Labour's railing against David Cameron for supposedly "playing to English nationalism" is rather silly. It highlights their complete failure to recognise the new political reality in the UK. After all, what else was Cameron to do? While he would surely deny it with all the contrived vehemence he might muster, Cameron was implicitly accepting the fact that the political cultures in Scotland and England have now diverged to the extent that it is all but impossible for a political party to meaningfully address the electorates in both with a consistent, coherent message. Cameron merely opted to tailor his message to the voters who would actually decide the election. I repeat, what else was he supposed to do?
British Labour in Scotland also recognised the need for a message tailored to Scotland's distinctive culture. This was clear from Jim Murphy's desperate and often comical efforts to portray himself as the real leader of a real party able to make real policy independent of the bosses in London. He convinced precisely nobody who wasn't inclined by dumb tribalism to be persuaded.
While Cameron simply wrote Scotland off in order to deliver a consistent and coherent message to voters in England (or those parts of England which matter for electoral purposes), Murphy went a bit crazy. Then a bit crazier. His attempts to pretend that he was making policy while not straying too far from the British Labour Party line resulted in a message that was the very opposite of consistent and coherent. At times, it descended into gibberish. At other times he took the pretence of autonomy too far and was promptly slapped down by his bosses. And he made the whole thing worse by turning himself into a circus act performing his buffoonery for the inexplicably entranced media.
The essential point in all of this is the increasing distinctiveness of Scotland's political culture. The "One Nation" factions in the British parties will still try to deny this even in the face of the decisive redrawing of the political geography of the UK in the recent election. But the direction of travel is entirely towards increasing divergence. And it is an accelerating process. Because England (if progressives there will forgive the generalisation) is moving in one direction at least as rapidly as Scotland is moving in the other. The sum of the speeds has reached escape velocity. The two political cultures have separated past the point of no return.
Everything that happens from here on simply adds momentum to a process which leads ultimately to a formal ending of the now defunct political union and the opening of an opportunity to forge a new relationship between Scotland and England. Cameron's pursuit of English votes for English laws (EVEL); trade unions having different affiliations north and south of the border; increasingly different policy agendas being followed by the two governments; further constitutional tinkering creating more anomalies to irk Englanders while failing to satisfy Scotland's aspirations; the demise of British Labour in Scotland in favour of a genuine Scottish Labour Party; all of these things and more will be seen by future historians as both cause and effect of Scotland moving towards independence.
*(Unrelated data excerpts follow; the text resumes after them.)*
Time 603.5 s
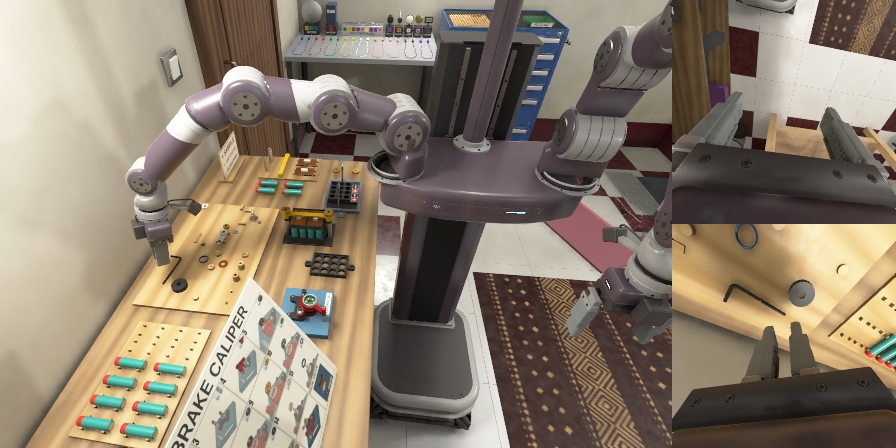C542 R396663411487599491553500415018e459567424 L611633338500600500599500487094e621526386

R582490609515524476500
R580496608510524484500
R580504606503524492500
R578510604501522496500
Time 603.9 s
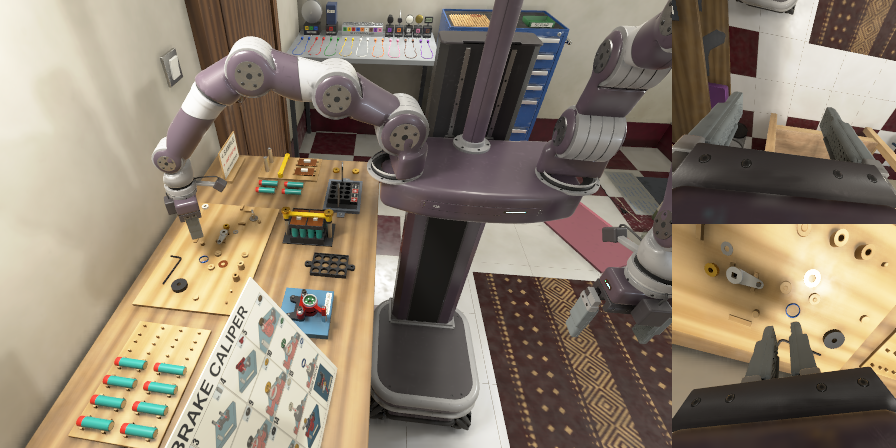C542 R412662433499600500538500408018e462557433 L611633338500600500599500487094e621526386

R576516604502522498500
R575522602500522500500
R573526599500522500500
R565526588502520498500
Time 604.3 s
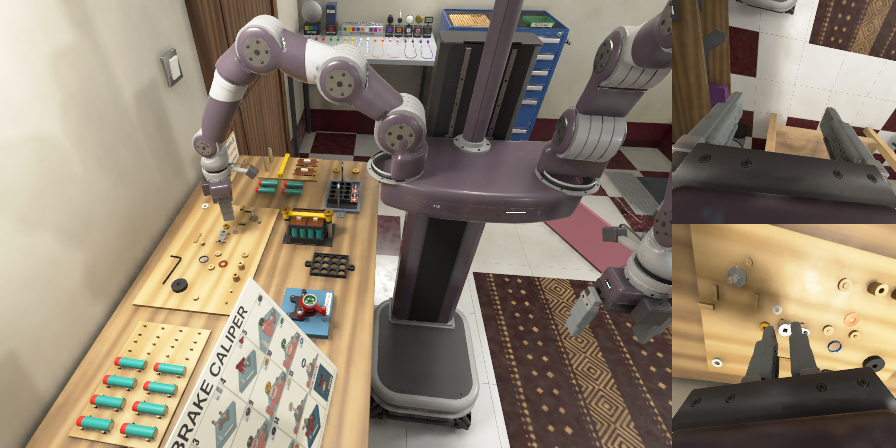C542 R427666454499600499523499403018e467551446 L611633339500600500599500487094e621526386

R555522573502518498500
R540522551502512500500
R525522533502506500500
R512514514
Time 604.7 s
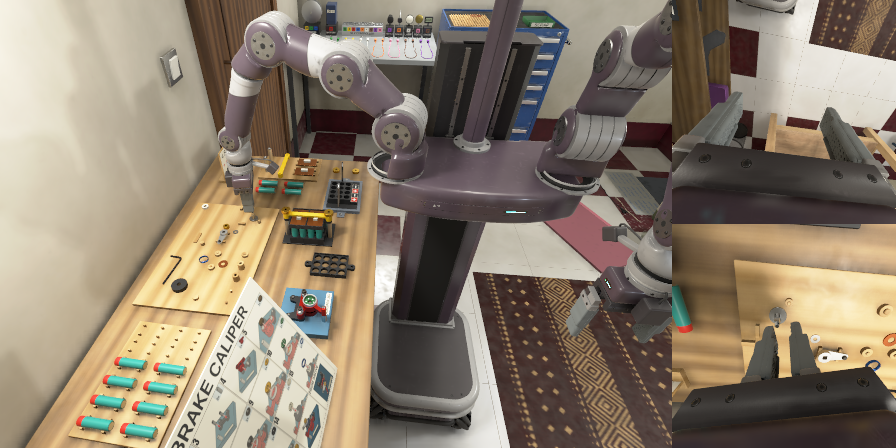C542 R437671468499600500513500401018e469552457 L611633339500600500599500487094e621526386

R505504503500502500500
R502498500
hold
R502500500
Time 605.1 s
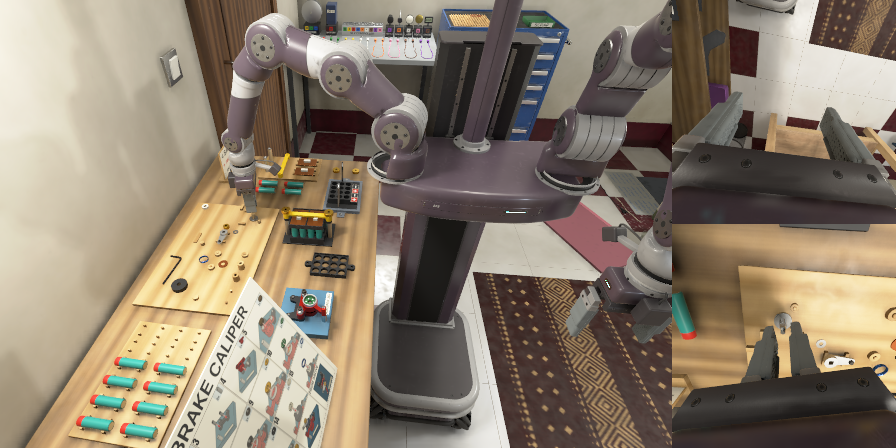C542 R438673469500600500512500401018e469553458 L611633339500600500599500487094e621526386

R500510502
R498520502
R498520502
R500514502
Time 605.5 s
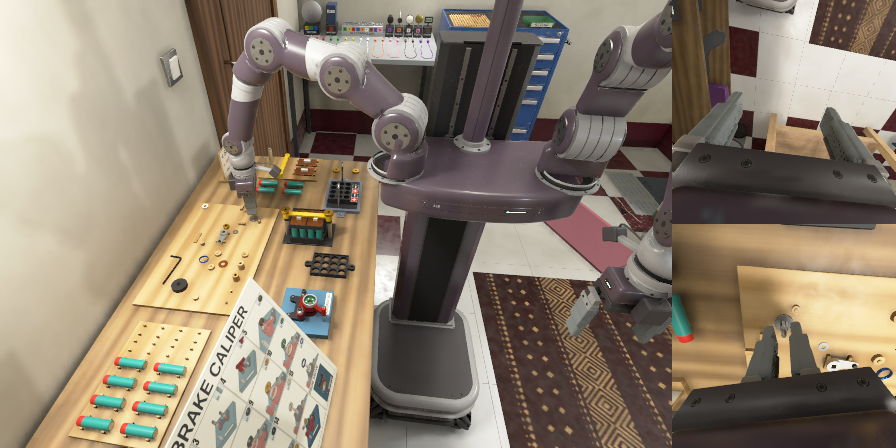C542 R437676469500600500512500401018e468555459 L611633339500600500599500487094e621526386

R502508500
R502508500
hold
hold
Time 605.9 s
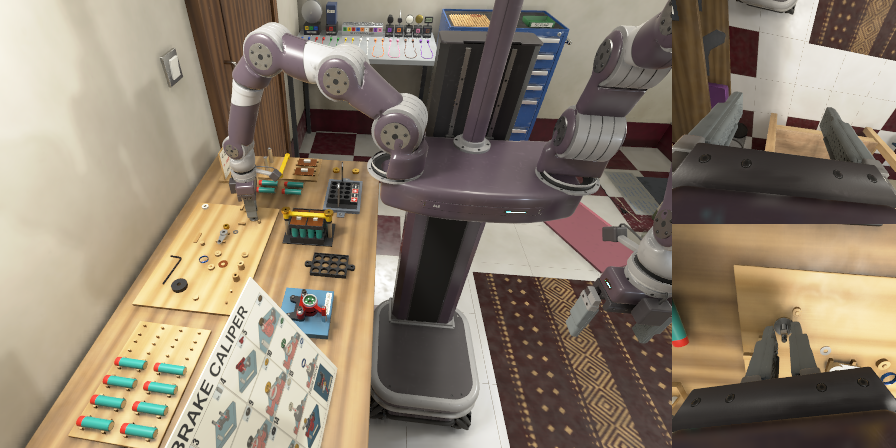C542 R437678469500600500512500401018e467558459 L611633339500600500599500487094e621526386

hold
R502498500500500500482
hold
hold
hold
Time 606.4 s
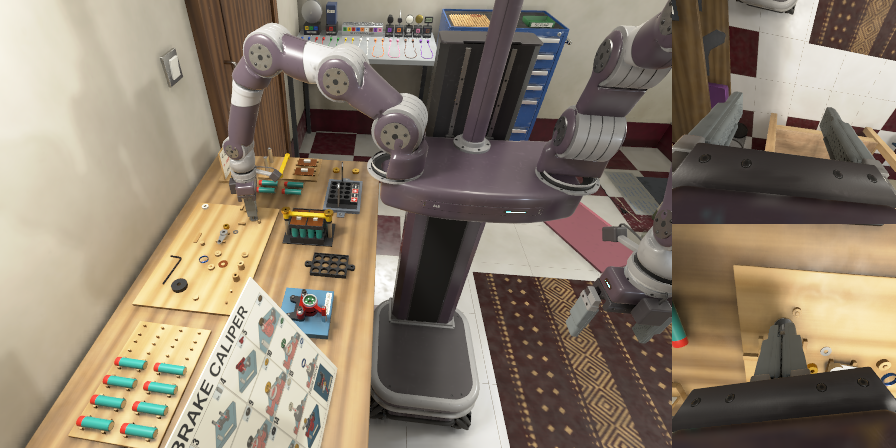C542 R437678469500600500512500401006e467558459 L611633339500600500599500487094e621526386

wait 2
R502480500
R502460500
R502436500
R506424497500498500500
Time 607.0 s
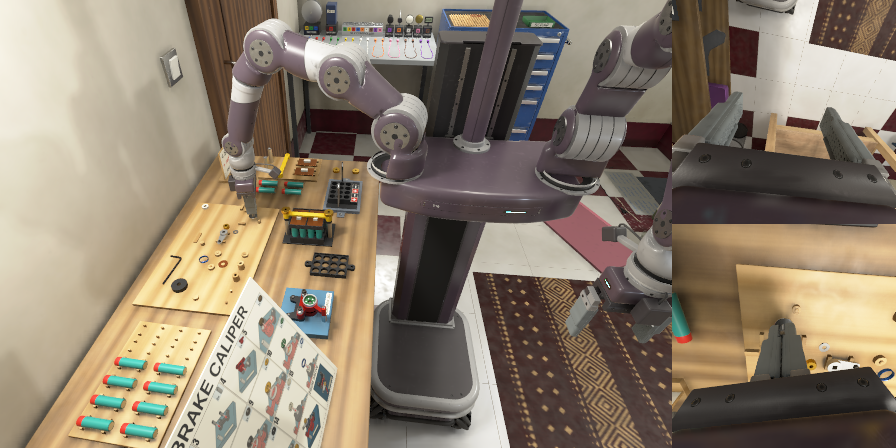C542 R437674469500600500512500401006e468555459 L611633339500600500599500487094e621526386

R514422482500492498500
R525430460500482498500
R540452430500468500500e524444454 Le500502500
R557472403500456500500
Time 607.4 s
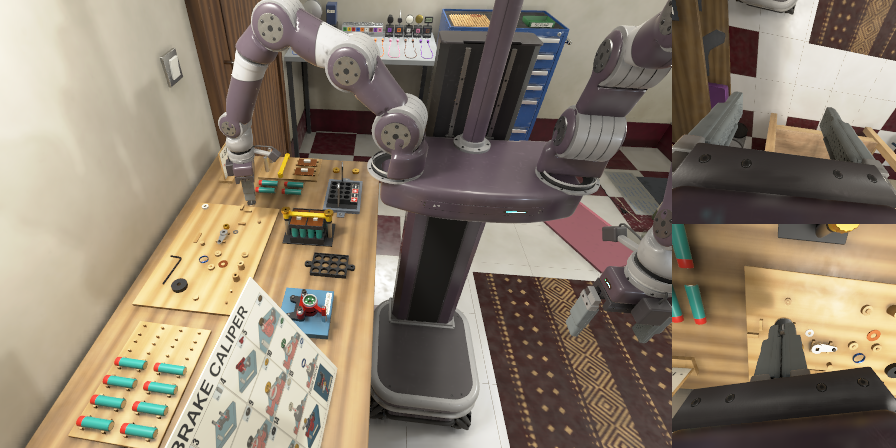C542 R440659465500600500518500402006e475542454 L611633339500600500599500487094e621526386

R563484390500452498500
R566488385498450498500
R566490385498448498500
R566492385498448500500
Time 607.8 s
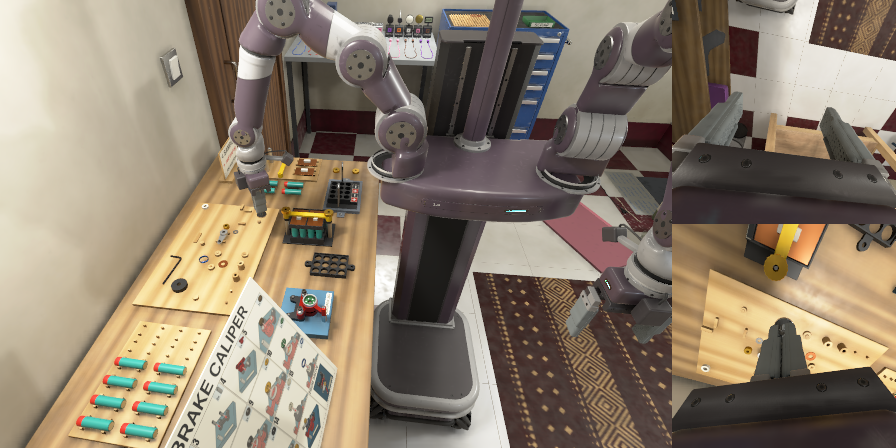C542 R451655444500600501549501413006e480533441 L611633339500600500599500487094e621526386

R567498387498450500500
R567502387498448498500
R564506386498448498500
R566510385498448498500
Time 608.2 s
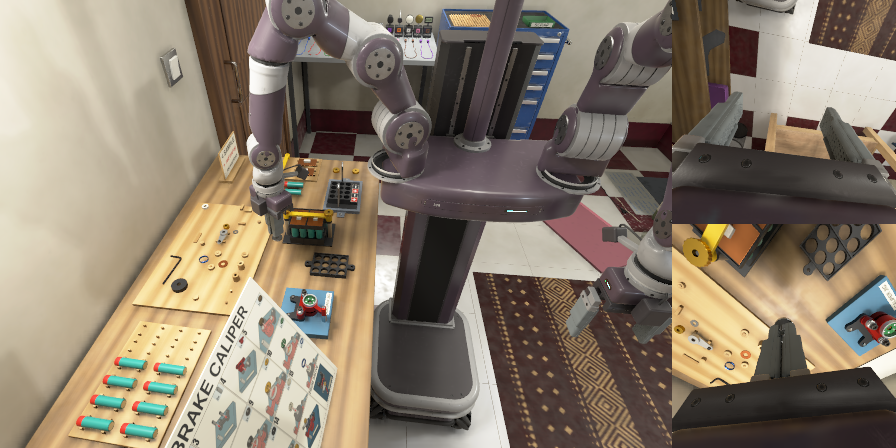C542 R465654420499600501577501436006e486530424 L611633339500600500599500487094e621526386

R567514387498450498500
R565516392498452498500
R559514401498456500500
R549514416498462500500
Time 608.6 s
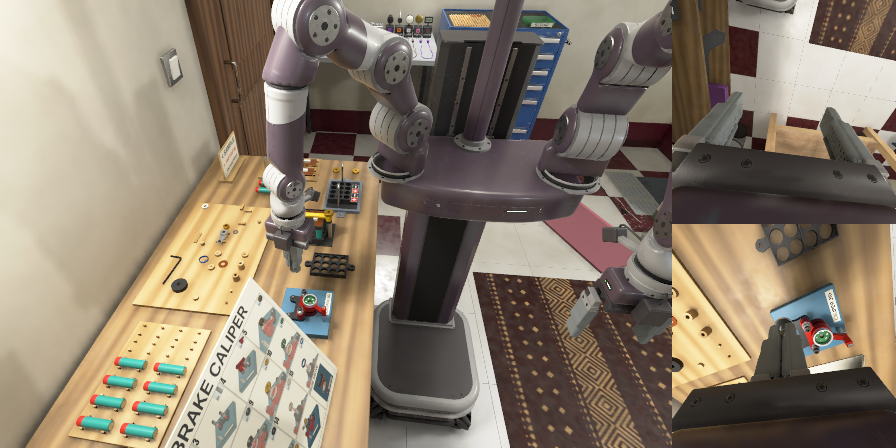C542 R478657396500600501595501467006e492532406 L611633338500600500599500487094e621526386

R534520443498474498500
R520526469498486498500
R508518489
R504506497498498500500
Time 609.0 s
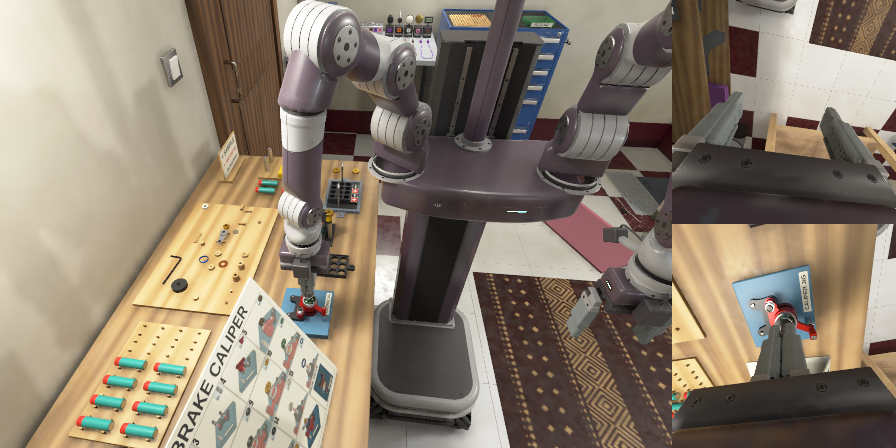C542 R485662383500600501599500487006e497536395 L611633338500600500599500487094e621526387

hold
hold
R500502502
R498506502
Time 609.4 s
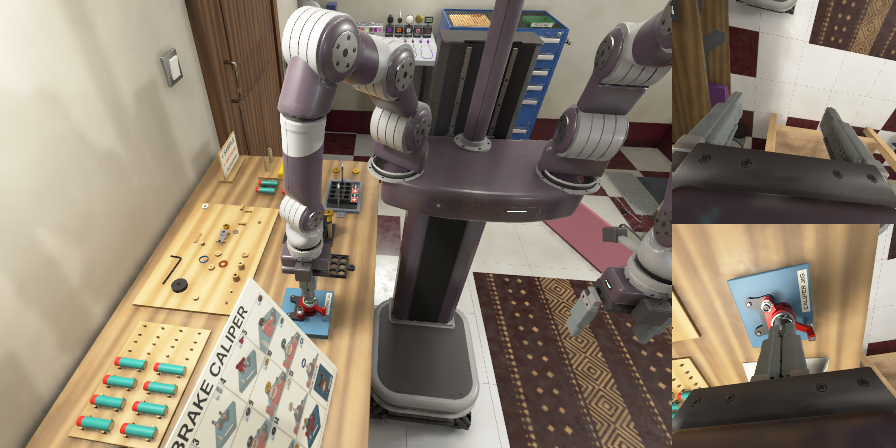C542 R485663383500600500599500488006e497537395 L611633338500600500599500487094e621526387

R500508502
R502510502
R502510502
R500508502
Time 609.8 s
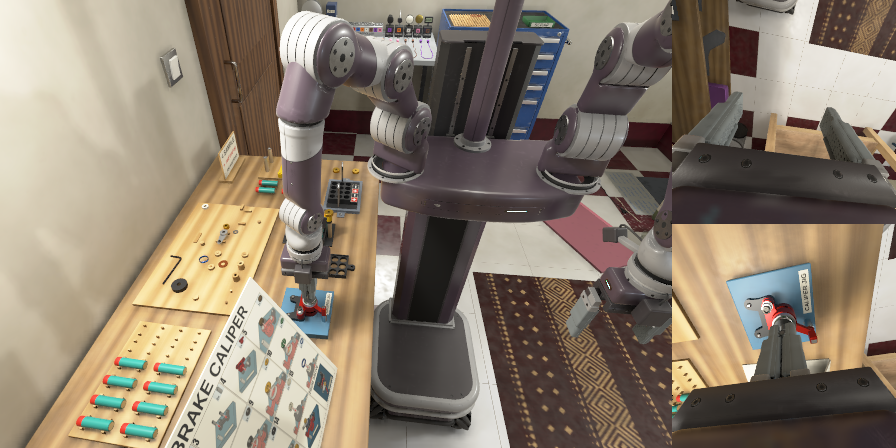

The nature of the Tories' election campaign was very largely dictated by this process of political divergence between Scotland and England. British Labour's campaign in Scotland dealt rather more ineptly with the same irresistible historical forces. One suspects that at least a few of the more perspicacious minds in the unionist camp must have sensed which way the wind is blowing. Will they continue a Cnutian resistance? Or will they recognise the need to start managing the process of unravelling an archaic and dysfunctional political union?